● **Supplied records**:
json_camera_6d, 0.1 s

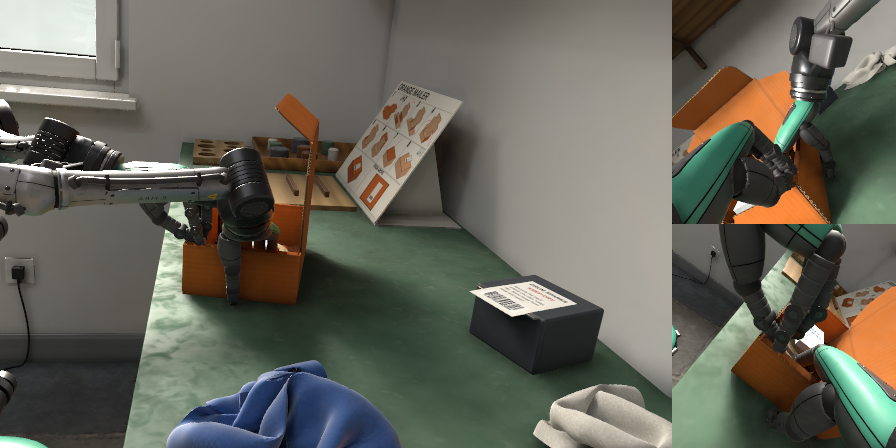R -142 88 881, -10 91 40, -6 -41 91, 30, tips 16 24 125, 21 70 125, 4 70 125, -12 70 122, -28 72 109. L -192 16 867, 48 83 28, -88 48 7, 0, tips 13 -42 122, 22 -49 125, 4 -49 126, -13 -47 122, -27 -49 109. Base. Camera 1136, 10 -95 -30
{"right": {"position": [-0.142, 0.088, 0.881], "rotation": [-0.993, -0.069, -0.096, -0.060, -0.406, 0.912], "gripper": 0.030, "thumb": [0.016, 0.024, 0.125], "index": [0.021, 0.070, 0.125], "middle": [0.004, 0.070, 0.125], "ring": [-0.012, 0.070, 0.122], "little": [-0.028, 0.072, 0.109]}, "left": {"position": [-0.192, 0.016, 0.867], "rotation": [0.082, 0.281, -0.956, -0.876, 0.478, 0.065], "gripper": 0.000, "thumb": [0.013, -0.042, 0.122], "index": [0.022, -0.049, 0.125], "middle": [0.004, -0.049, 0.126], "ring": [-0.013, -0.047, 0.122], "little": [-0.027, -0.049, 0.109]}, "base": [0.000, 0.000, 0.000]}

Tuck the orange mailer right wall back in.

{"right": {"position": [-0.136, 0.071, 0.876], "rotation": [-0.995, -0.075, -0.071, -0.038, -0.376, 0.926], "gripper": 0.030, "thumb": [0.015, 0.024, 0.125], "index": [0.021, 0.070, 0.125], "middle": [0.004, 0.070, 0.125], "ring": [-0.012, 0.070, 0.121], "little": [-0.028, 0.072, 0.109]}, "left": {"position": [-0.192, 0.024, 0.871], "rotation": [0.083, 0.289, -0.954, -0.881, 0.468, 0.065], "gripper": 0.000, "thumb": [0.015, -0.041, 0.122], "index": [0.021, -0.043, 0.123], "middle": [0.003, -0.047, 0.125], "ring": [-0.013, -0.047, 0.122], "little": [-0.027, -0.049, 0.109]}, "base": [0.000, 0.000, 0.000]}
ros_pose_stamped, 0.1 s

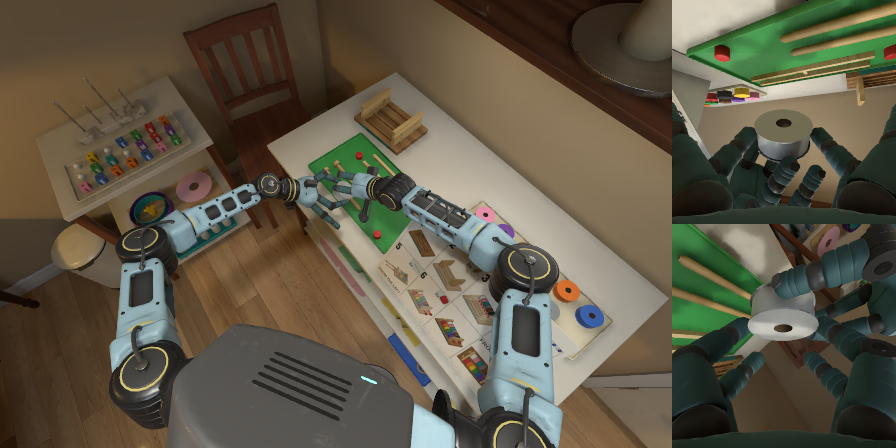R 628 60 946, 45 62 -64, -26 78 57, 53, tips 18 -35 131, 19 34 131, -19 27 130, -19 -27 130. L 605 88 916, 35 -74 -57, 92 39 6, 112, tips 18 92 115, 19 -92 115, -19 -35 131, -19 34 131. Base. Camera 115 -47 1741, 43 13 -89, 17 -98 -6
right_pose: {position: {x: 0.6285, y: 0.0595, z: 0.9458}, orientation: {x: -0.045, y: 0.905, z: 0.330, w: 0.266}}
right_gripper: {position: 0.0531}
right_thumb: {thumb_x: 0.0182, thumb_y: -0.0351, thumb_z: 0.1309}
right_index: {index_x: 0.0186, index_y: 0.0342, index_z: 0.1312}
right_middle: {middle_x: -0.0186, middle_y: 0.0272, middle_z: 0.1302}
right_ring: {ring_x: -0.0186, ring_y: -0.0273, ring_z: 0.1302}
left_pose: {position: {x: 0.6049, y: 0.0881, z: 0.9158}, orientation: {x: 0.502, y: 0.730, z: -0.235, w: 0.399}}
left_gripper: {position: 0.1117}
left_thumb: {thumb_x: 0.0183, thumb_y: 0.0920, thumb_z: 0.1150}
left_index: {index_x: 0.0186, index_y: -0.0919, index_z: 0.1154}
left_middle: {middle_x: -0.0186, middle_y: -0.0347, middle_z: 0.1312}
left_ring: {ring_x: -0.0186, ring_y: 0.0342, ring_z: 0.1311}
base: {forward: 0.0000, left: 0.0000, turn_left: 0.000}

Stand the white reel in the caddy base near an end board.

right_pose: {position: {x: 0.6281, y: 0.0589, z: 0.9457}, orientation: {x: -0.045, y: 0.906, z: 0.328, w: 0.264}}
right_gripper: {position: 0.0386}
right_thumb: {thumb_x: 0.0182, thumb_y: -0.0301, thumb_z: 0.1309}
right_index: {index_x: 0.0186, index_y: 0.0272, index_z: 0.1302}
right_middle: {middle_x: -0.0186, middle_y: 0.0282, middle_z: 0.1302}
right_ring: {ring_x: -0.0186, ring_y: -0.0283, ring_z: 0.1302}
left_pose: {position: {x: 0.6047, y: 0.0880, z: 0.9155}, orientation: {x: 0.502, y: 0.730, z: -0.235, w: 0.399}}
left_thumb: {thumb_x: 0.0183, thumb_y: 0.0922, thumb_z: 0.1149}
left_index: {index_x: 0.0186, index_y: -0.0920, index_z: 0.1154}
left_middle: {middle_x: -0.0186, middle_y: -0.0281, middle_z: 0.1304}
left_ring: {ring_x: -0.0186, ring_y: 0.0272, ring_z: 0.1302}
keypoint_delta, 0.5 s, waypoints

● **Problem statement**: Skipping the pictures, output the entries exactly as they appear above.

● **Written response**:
json_camera_6d, 0.1 s

R -142 88 881, -10 91 40, -6 -41 91, 30, tips 16 24 125, 21 70 125, 4 70 125, -12 70 122, -28 72 109. L -192 16 867, 48 83 28, -88 48 7, 0, tips 13 -42 122, 22 -49 125, 4 -49 126, -13 -47 122, -27 -49 109. Base. Camera 1136, 10 -95 -30
{"right": {"position": [-0.142, 0.088, 0.881], "rotation": [-0.993, -0.069, -0.096, -0.060, -0.406, 0.912], "gripper": 0.030, "thumb": [0.016, 0.024, 0.125], "index": [0.021, 0.070, 0.125], "middle": [0.004, 0.070, 0.125], "ring": [-0.012, 0.070, 0.122], "little": [-0.028, 0.072, 0.109]}, "left": {"position": [-0.192, 0.016, 0.867], "rotation": [0.082, 0.281, -0.956, -0.876, 0.478, 0.065], "gripper": 0.000, "thumb": [0.013, -0.042, 0.122], "index": [0.022, -0.049, 0.125], "middle": [0.004, -0.049, 0.126], "ring": [-0.013, -0.047, 0.122], "little": [-0.027, -0.049, 0.109]}, "base": [0.000, 0.000, 0.000]}

Tuck the orange mailer right wall back in.

{"right": {"position": [-0.136, 0.071, 0.876], "rotation": [-0.995, -0.075, -0.071, -0.038, -0.376, 0.926], "gripper": 0.030, "thumb": [0.015, 0.024, 0.125], "index": [0.021, 0.070, 0.125], "middle": [0.004, 0.070, 0.125], "ring": [-0.012, 0.070, 0.121], "little": [-0.028, 0.072, 0.109]}, "left": {"position": [-0.192, 0.024, 0.871], "rotation": [0.083, 0.289, -0.954, -0.881, 0.468, 0.065], "gripper": 0.000, "thumb": [0.015, -0.041, 0.122], "index": [0.021, -0.043, 0.123], "middle": [0.003, -0.047, 0.125], "ring": [-0.013, -0.047, 0.122], "little": [-0.027, -0.049, 0.109]}, "base": [0.000, 0.000, 0.000]}
ros_pose_stamped, 0.1 s

R 628 60 946, 45 62 -64, -26 78 57, 53, tips 18 -35 131, 19 34 131, -19 27 130, -19 -27 130. L 605 88 916, 35 -74 -57, 92 39 6, 112, tips 18 92 115, 19 -92 115, -19 -35 131, -19 34 131. Base. Camera 115 -47 1741, 43 13 -89, 17 -98 -6
right_pose: {position: {x: 0.6285, y: 0.0595, z: 0.9458}, orientation: {x: -0.045, y: 0.905, z: 0.330, w: 0.266}}
right_gripper: {position: 0.0531}
right_thumb: {thumb_x: 0.0182, thumb_y: -0.0351, thumb_z: 0.1309}
right_index: {index_x: 0.0186, index_y: 0.0342, index_z: 0.1312}
right_middle: {middle_x: -0.0186, middle_y: 0.0272, middle_z: 0.1302}
right_ring: {ring_x: -0.0186, ring_y: -0.0273, ring_z: 0.1302}
left_pose: {position: {x: 0.6049, y: 0.0881, z: 0.9158}, orientation: {x: 0.502, y: 0.730, z: -0.235, w: 0.399}}
left_gripper: {position: 0.1117}
left_thumb: {thumb_x: 0.0183, thumb_y: 0.0920, thumb_z: 0.1150}
left_index: {index_x: 0.0186, index_y: -0.0919, index_z: 0.1154}
left_middle: {middle_x: -0.0186, middle_y: -0.0347, middle_z: 0.1312}
left_ring: {ring_x: -0.0186, ring_y: 0.0342, ring_z: 0.1311}
base: {forward: 0.0000, left: 0.0000, turn_left: 0.000}

Stand the white reel in the caddy base near an end board.

right_pose: {position: {x: 0.6281, y: 0.0589, z: 0.9457}, orientation: {x: -0.045, y: 0.906, z: 0.328, w: 0.264}}
right_gripper: {position: 0.0386}
right_thumb: {thumb_x: 0.0182, thumb_y: -0.0301, thumb_z: 0.1309}
right_index: {index_x: 0.0186, index_y: 0.0272, index_z: 0.1302}
right_middle: {middle_x: -0.0186, middle_y: 0.0282, middle_z: 0.1302}
right_ring: {ring_x: -0.0186, ring_y: -0.0283, ring_z: 0.1302}
left_pose: {position: {x: 0.6047, y: 0.0880, z: 0.9155}, orientation: {x: 0.502, y: 0.730, z: -0.235, w: 0.399}}
left_thumb: {thumb_x: 0.0183, thumb_y: 0.0922, thumb_z: 0.1149}
left_index: {index_x: 0.0186, index_y: -0.0920, index_z: 0.1154}
left_middle: {middle_x: -0.0186, middle_y: -0.0281, middle_z: 0.1304}
left_ring: {ring_x: -0.0186, ring_y: 0.0272, ring_z: 0.1302}
keypoint_delta, 0.5 s, waypoints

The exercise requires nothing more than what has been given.